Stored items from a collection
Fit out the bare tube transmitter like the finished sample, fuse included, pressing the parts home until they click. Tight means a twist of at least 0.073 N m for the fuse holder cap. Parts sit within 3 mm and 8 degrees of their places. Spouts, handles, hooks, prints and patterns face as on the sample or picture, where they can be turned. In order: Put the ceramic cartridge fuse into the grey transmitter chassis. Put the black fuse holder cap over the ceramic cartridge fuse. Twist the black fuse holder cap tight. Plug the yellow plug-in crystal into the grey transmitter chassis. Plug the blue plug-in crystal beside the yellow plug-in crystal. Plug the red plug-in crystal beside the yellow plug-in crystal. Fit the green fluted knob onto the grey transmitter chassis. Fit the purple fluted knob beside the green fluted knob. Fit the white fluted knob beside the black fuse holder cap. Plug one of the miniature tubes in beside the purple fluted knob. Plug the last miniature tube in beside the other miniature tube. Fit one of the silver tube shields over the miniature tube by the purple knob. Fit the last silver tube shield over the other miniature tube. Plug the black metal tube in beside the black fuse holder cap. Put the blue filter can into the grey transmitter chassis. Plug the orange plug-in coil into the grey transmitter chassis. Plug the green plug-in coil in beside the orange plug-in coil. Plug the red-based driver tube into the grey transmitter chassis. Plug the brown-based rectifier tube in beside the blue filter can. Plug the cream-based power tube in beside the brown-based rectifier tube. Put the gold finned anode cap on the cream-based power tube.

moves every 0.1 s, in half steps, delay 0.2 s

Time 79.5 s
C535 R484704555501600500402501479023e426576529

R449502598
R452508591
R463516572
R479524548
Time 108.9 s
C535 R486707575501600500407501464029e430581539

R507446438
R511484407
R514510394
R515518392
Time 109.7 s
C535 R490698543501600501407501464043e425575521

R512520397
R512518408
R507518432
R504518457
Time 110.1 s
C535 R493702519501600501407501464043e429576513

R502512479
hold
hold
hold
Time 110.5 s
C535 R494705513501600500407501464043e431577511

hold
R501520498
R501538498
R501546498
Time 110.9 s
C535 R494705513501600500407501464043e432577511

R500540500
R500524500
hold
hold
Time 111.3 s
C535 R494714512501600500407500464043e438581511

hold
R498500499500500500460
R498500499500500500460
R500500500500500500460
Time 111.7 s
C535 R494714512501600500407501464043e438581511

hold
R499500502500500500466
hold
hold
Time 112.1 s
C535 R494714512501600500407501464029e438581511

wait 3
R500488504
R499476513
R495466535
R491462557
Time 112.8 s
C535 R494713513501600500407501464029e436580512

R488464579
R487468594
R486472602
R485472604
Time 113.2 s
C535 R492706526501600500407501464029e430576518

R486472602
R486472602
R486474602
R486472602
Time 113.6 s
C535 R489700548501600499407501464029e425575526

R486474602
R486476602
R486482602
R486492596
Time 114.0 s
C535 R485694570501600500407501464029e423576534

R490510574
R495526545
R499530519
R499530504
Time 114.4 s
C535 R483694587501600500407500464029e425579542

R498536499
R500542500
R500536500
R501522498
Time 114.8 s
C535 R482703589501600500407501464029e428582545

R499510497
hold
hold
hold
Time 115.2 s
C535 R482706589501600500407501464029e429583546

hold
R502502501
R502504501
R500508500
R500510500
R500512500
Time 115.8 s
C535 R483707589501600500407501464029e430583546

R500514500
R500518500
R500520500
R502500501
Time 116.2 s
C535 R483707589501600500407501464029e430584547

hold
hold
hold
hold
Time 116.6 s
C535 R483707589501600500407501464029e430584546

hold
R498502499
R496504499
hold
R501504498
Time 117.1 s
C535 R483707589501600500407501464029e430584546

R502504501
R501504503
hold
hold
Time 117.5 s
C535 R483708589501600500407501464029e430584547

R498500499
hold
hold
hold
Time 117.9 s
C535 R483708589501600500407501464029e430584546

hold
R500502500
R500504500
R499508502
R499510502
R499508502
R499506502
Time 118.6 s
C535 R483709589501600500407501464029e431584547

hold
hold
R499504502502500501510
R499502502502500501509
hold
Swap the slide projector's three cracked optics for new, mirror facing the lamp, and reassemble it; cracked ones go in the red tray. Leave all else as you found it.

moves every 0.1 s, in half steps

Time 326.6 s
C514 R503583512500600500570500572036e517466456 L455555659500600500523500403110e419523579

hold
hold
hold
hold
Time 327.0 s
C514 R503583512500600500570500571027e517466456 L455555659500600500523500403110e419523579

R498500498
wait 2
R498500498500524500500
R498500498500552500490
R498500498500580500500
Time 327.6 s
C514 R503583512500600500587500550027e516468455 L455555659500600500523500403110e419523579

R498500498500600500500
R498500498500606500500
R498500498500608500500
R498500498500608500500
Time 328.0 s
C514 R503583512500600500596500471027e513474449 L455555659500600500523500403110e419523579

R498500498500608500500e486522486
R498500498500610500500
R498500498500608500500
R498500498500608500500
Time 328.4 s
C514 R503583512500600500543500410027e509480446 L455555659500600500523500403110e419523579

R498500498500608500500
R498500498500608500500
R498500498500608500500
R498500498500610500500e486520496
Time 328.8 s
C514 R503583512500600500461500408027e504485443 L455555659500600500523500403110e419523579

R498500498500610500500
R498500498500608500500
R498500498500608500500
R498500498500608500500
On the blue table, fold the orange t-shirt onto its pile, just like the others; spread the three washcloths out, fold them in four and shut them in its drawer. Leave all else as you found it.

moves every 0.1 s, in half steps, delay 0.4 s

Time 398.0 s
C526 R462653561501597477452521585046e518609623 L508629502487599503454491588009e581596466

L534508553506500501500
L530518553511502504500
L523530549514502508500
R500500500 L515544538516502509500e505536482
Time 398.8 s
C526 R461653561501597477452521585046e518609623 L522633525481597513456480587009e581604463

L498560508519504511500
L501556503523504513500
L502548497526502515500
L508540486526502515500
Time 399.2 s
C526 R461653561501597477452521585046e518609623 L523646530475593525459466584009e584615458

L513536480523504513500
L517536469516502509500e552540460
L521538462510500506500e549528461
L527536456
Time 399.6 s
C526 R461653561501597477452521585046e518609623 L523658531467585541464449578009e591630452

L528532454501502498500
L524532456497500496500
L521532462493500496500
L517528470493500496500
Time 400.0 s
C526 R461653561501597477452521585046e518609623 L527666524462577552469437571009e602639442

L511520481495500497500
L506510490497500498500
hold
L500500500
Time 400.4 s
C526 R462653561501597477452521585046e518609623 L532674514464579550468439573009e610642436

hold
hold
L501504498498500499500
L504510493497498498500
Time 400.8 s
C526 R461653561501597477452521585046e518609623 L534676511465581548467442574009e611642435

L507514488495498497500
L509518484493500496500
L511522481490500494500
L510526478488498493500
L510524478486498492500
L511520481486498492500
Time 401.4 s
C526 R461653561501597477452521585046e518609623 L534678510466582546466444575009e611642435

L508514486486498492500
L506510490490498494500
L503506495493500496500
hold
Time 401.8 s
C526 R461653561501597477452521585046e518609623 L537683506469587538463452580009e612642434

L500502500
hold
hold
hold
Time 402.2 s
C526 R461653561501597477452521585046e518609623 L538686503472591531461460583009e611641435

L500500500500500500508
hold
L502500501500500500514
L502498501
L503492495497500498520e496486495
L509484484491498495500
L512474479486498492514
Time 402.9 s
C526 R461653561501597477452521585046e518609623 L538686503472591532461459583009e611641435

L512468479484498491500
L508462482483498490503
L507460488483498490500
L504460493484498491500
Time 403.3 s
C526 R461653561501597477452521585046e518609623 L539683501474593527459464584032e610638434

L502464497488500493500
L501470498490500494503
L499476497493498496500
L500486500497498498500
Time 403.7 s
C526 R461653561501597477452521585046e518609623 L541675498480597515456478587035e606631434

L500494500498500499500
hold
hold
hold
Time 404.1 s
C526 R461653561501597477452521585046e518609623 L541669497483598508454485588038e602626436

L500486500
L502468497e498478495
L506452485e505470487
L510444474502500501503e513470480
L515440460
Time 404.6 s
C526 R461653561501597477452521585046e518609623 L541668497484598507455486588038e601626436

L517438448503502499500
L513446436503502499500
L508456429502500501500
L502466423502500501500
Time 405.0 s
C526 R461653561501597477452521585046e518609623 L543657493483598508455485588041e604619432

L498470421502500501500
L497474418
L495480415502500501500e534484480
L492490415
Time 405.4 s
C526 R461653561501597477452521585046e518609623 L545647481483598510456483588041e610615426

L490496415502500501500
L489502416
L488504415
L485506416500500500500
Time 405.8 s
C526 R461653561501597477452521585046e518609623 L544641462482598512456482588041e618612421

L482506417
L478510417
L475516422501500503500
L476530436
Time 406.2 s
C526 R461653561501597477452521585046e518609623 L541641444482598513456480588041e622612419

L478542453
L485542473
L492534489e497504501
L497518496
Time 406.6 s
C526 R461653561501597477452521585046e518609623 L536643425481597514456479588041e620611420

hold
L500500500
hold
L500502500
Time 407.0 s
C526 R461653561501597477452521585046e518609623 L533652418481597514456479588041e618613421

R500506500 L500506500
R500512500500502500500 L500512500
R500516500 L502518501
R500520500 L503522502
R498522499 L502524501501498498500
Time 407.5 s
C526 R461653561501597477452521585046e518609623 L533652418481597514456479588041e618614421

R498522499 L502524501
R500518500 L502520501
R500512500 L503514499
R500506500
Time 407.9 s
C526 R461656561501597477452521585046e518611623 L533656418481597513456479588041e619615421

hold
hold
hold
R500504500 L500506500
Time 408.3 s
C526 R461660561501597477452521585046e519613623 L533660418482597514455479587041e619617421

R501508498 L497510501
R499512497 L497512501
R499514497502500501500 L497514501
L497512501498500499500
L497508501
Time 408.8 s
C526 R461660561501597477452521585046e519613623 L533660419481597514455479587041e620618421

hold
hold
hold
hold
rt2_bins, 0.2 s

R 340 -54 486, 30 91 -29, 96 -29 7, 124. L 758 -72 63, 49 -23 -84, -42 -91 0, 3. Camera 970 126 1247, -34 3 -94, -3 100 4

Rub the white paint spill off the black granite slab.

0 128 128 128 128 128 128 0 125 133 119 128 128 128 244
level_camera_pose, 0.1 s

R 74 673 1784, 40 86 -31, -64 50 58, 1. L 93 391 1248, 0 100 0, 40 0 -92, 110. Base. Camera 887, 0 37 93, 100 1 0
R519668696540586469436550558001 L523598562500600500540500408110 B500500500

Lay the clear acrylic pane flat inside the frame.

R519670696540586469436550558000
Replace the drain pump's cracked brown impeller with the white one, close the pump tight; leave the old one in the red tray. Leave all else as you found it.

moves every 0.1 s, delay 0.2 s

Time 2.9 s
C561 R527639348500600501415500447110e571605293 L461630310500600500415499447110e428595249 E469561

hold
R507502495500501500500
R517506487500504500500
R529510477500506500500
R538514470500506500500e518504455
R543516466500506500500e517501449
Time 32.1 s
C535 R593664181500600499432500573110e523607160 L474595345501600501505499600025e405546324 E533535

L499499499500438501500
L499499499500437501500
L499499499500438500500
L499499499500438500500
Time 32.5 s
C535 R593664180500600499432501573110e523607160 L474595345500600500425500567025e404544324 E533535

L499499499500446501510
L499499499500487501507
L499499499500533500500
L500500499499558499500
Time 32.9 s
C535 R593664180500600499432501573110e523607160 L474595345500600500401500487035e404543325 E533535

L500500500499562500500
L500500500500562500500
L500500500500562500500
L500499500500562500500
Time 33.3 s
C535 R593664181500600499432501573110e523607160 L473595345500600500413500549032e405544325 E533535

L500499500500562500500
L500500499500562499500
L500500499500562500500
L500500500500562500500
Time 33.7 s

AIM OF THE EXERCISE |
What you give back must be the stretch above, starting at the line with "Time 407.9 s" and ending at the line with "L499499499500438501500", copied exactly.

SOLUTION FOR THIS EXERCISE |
Time 407.9 s
C526 R461656561501597477452521585046e518611623 L533656418481597513456479588041e619615421

hold
hold
hold
R500504500 L500506500
Time 408.3 s
C526 R461660561501597477452521585046e519613623 L533660418482597514455479587041e619617421

R501508498 L497510501
R499512497 L497512501
R499514497502500501500 L497514501
L497512501498500499500
L497508501
Time 408.8 s
C526 R461660561501597477452521585046e519613623 L533660419481597514455479587041e620618421

hold
hold
hold
hold
rt2_bins, 0.2 s

R 340 -54 486, 30 91 -29, 96 -29 7, 124. L 758 -72 63, 49 -23 -84, -42 -91 0, 3. Camera 970 126 1247, -34 3 -94, -3 100 4

Rub the white paint spill off the black granite slab.

0 128 128 128 128 128 128 0 125 133 119 128 128 128 244
level_camera_pose, 0.1 s

R 74 673 1784, 40 86 -31, -64 50 58, 1. L 93 391 1248, 0 100 0, 40 0 -92, 110. Base. Camera 887, 0 37 93, 100 1 0
R519668696540586469436550558001 L523598562500600500540500408110 B500500500

Lay the clear acrylic pane flat inside the frame.

R519670696540586469436550558000
Replace the drain pump's cracked brown impeller with the white one, close the pump tight; leave the old one in the red tray. Leave all else as you found it.

moves every 0.1 s, delay 0.2 s

Time 2.9 s
C561 R527639348500600501415500447110e571605293 L461630310500600500415499447110e428595249 E469561

hold
R507502495500501500500
R517506487500504500500
R529510477500506500500
R538514470500506500500e518504455
R543516466500506500500e517501449
Time 32.1 s
C535 R593664181500600499432500573110e523607160 L474595345501600501505499600025e405546324 E533535

L499499499500438501500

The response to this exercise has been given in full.